Berlin im aufregenden Jahr 1925. Die Sass-Brüder, ehemals Kleinkriminelle, die sich ganz nach oben gearbeitet haben, planen den nächsten Coup. Mit einem chinesischen Partner wollen sie Opium in die Hauptstadt bringen. Ihre Rechnung scheint aufzugehen. Der Stoff wird ihnen förmlich aus den Händen gerissen, doch immer wieder werden Überfälle auf ihre Transporte verübt. Offenbar sind auch andere Kreise an den Drogen interessiert. Und dann taucht auch noch ein zwielichtiger Politiker auf, der von Franz Sass Informationen will und auch vor Erpressung nicht zurückschreckt. Seine Name: Joseph Goebbels ... 

Ein Roman über die berühmteste Verbrecherbande Berlins - und zugleich ein packendes Bild über Deutschland in den zwanziger Jahren. 



Michael Jensen wurde im Norden Schleswig-Holsteins geboren. Im Hauptberuf ist er als Arzt tätig und interessierte sich früh für jüngere deutsche Geschichte und deren Folgen für die Nachkriegsgeneration. Für sein literarisches Schreiben hat er ein Pseudonym gewählt. Er lebt mit seiner Familie in Hamburg und im Kreis Schleswig-Holstein. Bisher sind zwei Romane über die Sass-Brüder erschienen: »Blutgold« und »Blutige Stille«. Im Aufbau Taschenbuch sind außerdem seine Kriminalromane »Totenland«, »Totenwelt« und »Totenreich« lieferbar. Mehr zum Autor unter www.autor-jensen.de.

Prolog


Shanghai, August 1923

Suchowljanski war beeindruckt. Das Leben hatte ihn gelehrt, dass Brutalität und Grausamkeit ewige Konstanten des Daseins waren, die überall auf dieser Welt in die Gleichungen zwischenmenschlicher Beziehungen einflossen. Und hier in der Hafenstadt am Delta des Jangtse erhielt der junge Mann eine weitere Lektion. Man konnte einem unvermeidlichen Schicksal jammernd und wimmernd entgegentreten. Oder aber mit letzter Würde und stolzem, wenn auch sinnlosem Trotz.

Der Chinese, der vor ihm auf einem Stuhl saß, starb langsam. Tief in seinen Augen war zwar die Qual zu erkennen, die er in dieser langen, letzten Minute seines Lebens durchlitt. Die Äderchen der Bindehaut füllten sich wie Krampfadern, schwollen zu kleinen Strängen, einige platzten. Die Pupillen verengten sich. Aber kein Laut kam über die Lippen des Mannes. Er wehrte sich nicht, dabei war er nicht einmal gefesselt. Lediglich sein Brustkorb verkrampfte sich in dem reflexhaften Versuch, doch noch Luft in die Lungen zu saugen.

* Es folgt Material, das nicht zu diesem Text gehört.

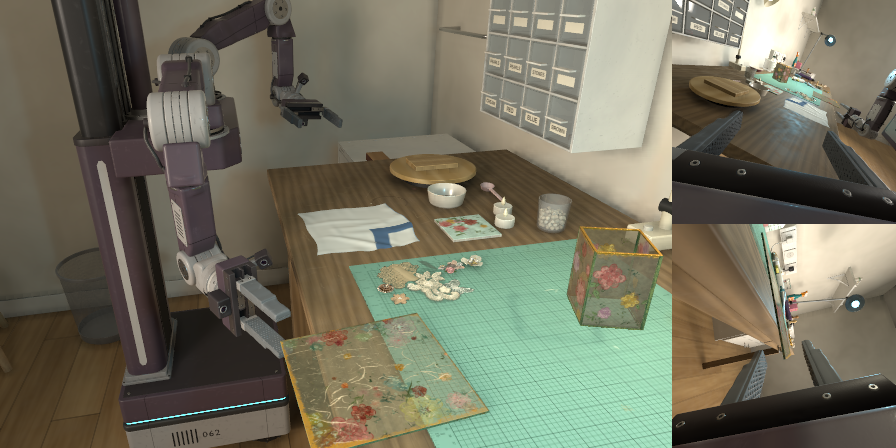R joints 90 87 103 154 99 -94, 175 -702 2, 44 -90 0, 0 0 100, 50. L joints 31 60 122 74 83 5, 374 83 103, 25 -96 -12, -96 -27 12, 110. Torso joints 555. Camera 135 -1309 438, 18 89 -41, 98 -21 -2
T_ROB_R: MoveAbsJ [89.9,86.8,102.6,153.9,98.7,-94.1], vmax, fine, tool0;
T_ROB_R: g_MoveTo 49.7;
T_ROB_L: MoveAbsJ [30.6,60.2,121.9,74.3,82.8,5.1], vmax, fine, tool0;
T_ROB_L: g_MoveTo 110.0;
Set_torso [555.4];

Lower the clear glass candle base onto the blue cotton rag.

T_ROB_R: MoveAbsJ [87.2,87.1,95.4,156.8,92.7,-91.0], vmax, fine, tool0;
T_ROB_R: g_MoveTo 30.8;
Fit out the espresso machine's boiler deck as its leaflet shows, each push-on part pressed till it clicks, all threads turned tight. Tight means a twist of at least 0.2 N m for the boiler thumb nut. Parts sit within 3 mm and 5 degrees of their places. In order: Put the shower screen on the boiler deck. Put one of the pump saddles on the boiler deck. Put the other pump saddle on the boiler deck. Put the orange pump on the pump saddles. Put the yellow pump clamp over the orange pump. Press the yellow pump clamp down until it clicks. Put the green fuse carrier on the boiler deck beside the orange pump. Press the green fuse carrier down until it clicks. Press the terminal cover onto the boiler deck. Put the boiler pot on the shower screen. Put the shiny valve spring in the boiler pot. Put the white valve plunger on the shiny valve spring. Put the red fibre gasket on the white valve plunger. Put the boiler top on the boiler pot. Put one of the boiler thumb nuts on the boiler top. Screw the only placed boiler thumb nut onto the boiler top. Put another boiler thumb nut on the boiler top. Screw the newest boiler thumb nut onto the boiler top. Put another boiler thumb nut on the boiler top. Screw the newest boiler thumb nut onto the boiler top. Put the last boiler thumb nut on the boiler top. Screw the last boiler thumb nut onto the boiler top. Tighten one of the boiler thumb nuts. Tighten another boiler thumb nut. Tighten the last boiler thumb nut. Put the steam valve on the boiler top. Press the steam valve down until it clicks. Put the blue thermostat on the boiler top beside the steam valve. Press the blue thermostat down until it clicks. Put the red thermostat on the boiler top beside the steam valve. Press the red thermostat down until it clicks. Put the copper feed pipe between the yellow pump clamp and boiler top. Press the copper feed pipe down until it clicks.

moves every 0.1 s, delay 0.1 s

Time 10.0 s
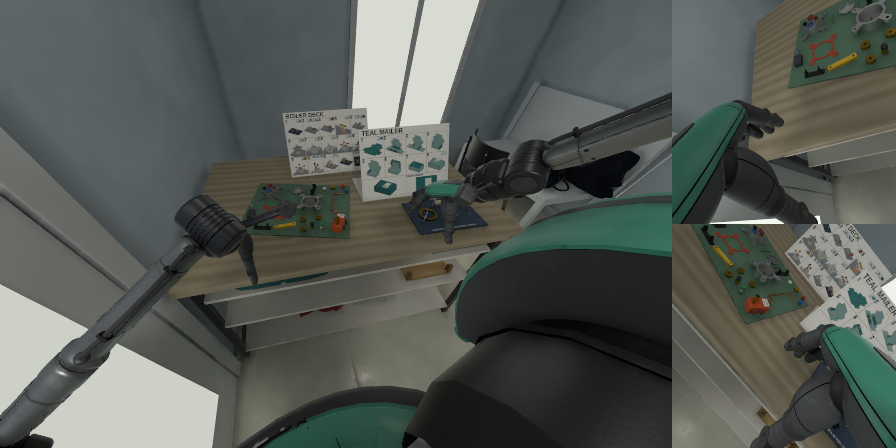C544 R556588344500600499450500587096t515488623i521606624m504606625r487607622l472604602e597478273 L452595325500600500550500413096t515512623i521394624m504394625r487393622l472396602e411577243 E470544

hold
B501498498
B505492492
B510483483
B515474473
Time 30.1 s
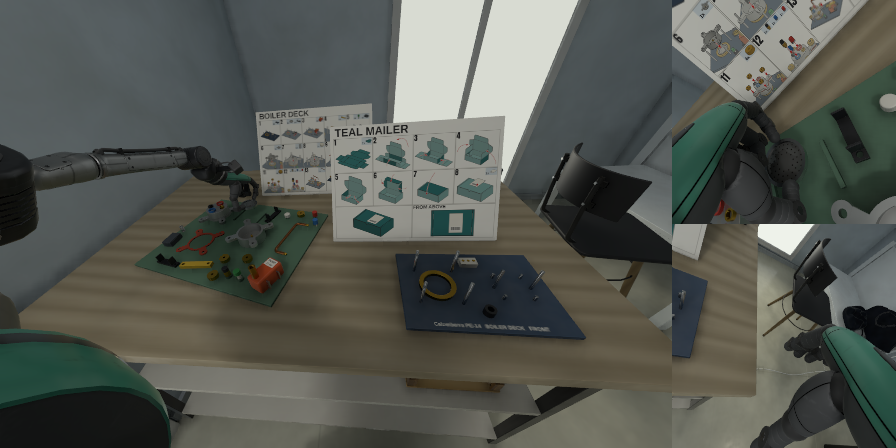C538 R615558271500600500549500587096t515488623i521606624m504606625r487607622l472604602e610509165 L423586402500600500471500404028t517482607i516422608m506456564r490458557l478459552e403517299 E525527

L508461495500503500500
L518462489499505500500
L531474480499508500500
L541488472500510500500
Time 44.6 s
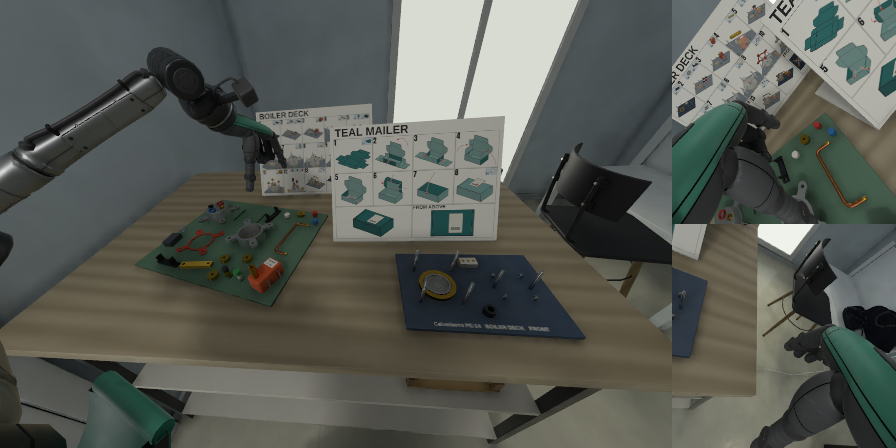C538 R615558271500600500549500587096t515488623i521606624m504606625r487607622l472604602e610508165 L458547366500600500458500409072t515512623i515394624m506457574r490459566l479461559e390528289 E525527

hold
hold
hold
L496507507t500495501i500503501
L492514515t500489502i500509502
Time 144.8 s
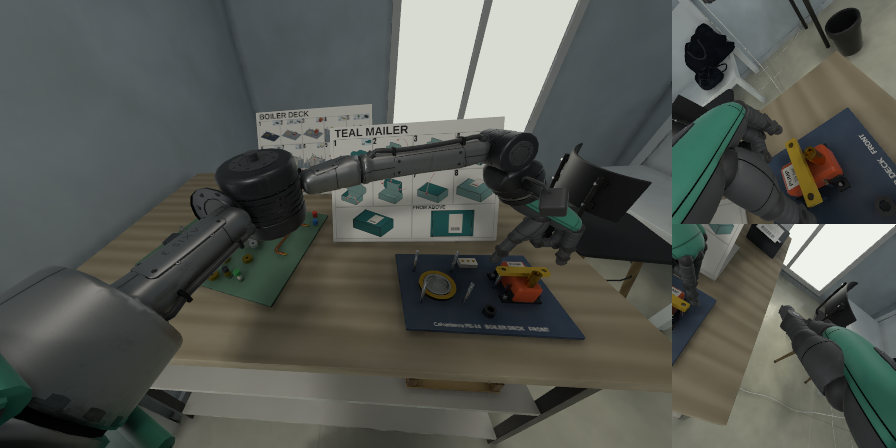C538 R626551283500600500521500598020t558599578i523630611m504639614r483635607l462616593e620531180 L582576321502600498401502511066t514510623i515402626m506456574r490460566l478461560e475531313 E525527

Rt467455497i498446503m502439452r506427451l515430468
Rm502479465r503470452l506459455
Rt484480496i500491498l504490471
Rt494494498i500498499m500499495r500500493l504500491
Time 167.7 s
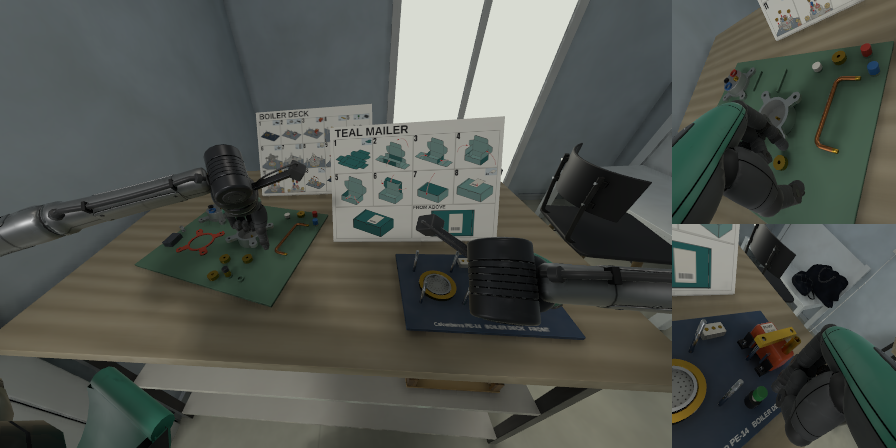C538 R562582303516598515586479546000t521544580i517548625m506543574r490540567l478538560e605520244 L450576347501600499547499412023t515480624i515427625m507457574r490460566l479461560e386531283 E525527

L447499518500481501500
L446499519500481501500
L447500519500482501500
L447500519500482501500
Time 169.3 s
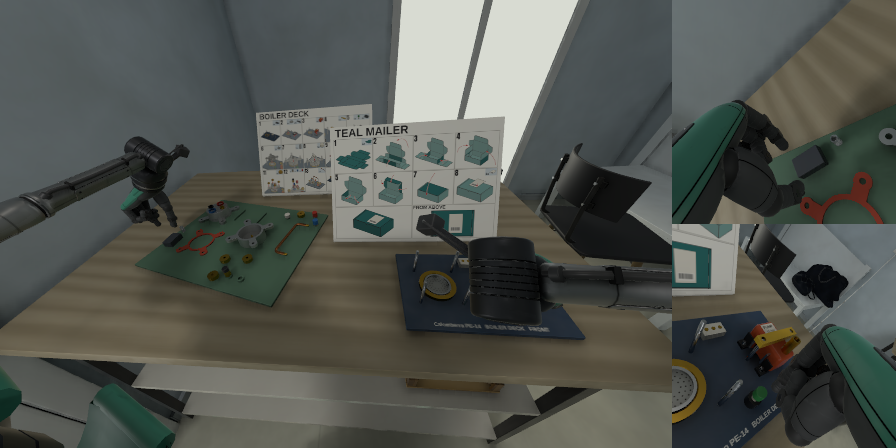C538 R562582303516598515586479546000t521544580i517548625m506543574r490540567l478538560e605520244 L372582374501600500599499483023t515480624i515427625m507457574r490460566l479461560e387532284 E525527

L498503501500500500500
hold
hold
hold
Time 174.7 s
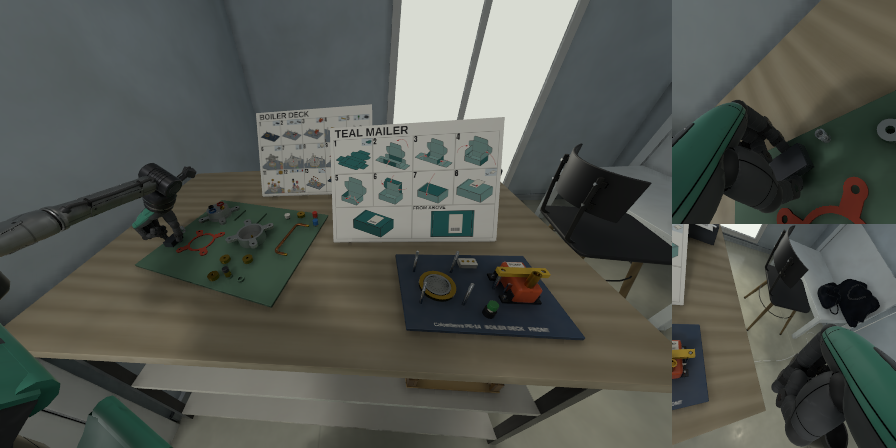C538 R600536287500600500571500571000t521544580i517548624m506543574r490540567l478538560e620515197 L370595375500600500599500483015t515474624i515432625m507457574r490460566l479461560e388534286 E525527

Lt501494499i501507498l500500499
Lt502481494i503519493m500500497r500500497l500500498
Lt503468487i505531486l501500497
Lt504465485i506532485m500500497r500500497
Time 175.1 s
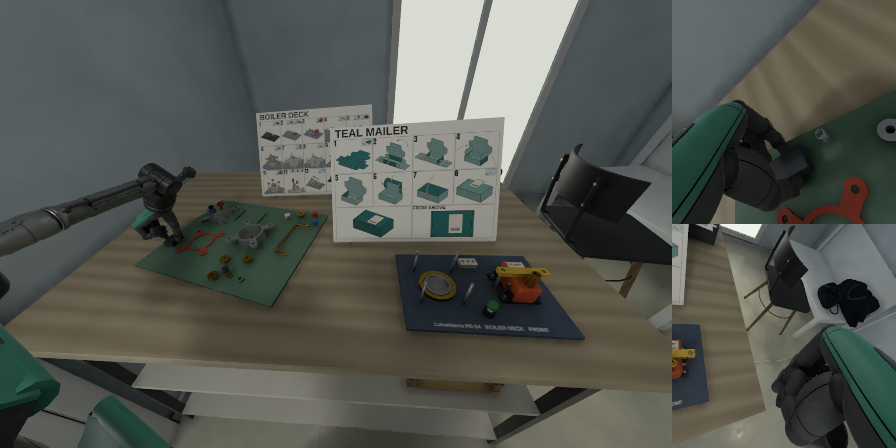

Männer sind doch überall auf der Welt gleich, dachte Mejer Suchowljanski fasziniert. Niemand wollte winselnd und um sein Leben bettelnd abtreten. In Europa wie in Asien galten die Ideale vom Heldentod in der Schlacht. Der Kapitän, der von der Brücke seines untergehenden Schiffes seine zornige Faust ein letztes Mal der See entgegen reckte. Japanische Adlige, die sich eher mit dem Schwert entleibten, als einen Gesichtsverlust zu erdulden. Dass letztlich doch der Großteil jämmerlich und unehrenhaft an Krankheit, Auszehrung oder auf dreckigen Schlachtfeldern verreckte, tat diesem Wunschbild offenbar keinen Abbruch.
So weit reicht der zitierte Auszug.